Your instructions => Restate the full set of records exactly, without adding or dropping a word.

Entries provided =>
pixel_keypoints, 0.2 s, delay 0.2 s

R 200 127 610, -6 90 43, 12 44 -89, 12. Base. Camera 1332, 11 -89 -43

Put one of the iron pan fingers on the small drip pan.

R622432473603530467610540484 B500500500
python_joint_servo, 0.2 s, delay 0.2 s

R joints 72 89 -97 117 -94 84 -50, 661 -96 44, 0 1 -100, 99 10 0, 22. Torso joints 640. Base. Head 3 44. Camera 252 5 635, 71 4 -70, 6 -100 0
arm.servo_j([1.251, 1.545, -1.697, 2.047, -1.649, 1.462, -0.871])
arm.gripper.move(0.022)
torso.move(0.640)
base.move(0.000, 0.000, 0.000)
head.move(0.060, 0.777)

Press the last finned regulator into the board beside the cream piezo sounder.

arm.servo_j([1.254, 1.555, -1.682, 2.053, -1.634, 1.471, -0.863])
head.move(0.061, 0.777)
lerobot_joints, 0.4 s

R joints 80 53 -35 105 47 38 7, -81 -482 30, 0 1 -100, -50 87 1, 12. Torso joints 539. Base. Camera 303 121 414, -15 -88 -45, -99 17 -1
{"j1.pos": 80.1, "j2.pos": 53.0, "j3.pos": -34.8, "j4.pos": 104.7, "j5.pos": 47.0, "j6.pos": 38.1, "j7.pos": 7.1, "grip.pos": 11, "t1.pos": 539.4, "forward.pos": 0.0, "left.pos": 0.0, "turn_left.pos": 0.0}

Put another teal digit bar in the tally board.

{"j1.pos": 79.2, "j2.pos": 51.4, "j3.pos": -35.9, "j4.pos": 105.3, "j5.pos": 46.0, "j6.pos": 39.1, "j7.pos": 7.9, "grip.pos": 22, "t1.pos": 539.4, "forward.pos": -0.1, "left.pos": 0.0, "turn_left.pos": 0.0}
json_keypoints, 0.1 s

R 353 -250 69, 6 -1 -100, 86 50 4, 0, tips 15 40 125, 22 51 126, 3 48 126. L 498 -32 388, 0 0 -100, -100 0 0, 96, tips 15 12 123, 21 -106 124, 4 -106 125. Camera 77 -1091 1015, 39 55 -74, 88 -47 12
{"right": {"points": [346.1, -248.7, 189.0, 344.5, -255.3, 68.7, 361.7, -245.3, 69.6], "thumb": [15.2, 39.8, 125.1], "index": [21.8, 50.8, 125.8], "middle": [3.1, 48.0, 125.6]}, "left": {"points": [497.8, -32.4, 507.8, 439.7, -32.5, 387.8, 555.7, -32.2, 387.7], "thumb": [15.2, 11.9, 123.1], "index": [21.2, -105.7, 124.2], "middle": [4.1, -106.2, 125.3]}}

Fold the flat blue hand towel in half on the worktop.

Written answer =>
pixel_keypoints, 0.2 s, delay 0.2 s

R 200 127 610, -6 90 43, 12 44 -89, 12. Base. Camera 1332, 11 -89 -43

Put one of the iron pan fingers on the small drip pan.

R622432473603530467610540484 B500500500
python_joint_servo, 0.2 s, delay 0.2 s

R joints 72 89 -97 117 -94 84 -50, 661 -96 44, 0 1 -100, 99 10 0, 22. Torso joints 640. Base. Head 3 44. Camera 252 5 635, 71 4 -70, 6 -100 0
arm.servo_j([1.251, 1.545, -1.697, 2.047, -1.649, 1.462, -0.871])
arm.gripper.move(0.022)
torso.move(0.640)
base.move(0.000, 0.000, 0.000)
head.move(0.060, 0.777)

Press the last finned regulator into the board beside the cream piezo sounder.

arm.servo_j([1.254, 1.555, -1.682, 2.053, -1.634, 1.471, -0.863])
head.move(0.061, 0.777)
lerobot_joints, 0.4 s

R joints 80 53 -35 105 47 38 7, -81 -482 30, 0 1 -100, -50 87 1, 12. Torso joints 539. Base. Camera 303 121 414, -15 -88 -45, -99 17 -1
{"j1.pos": 80.1, "j2.pos": 53.0, "j3.pos": -34.8, "j4.pos": 104.7, "j5.pos": 47.0, "j6.pos": 38.1, "j7.pos": 7.1, "grip.pos": 11, "t1.pos": 539.4, "forward.pos": 0.0, "left.pos": 0.0, "turn_left.pos": 0.0}

Put another teal digit bar in the tally board.

{"j1.pos": 79.2, "j2.pos": 51.4, "j3.pos": -35.9, "j4.pos": 105.3, "j5.pos": 46.0, "j6.pos": 39.1, "j7.pos": 7.9, "grip.pos": 22, "t1.pos": 539.4, "forward.pos": -0.1, "left.pos": 0.0, "turn_left.pos": 0.0}
json_keypoints, 0.1 s

R 353 -250 69, 6 -1 -100, 86 50 4, 0, tips 15 40 125, 22 51 126, 3 48 126. L 498 -32 388, 0 0 -100, -100 0 0, 96, tips 15 12 123, 21 -106 124, 4 -106 125. Camera 77 -1091 1015, 39 55 -74, 88 -47 12
{"right": {"points": [346.1, -248.7, 189.0, 344.5, -255.3, 68.7, 361.7, -245.3, 69.6], "thumb": [15.2, 39.8, 125.1], "index": [21.8, 50.8, 125.8], "middle": [3.1, 48.0, 125.6]}, "left": {"points": [497.8, -32.4, 507.8, 439.7, -32.5, 387.8, 555.7, -32.2, 387.7], "thumb": [15.2, 11.9, 123.1], "index": [21.2, -105.7, 124.2], "middle": [4.1, -106.2, 125.3]}}

Fold the flat blue hand towel in half on the worktop.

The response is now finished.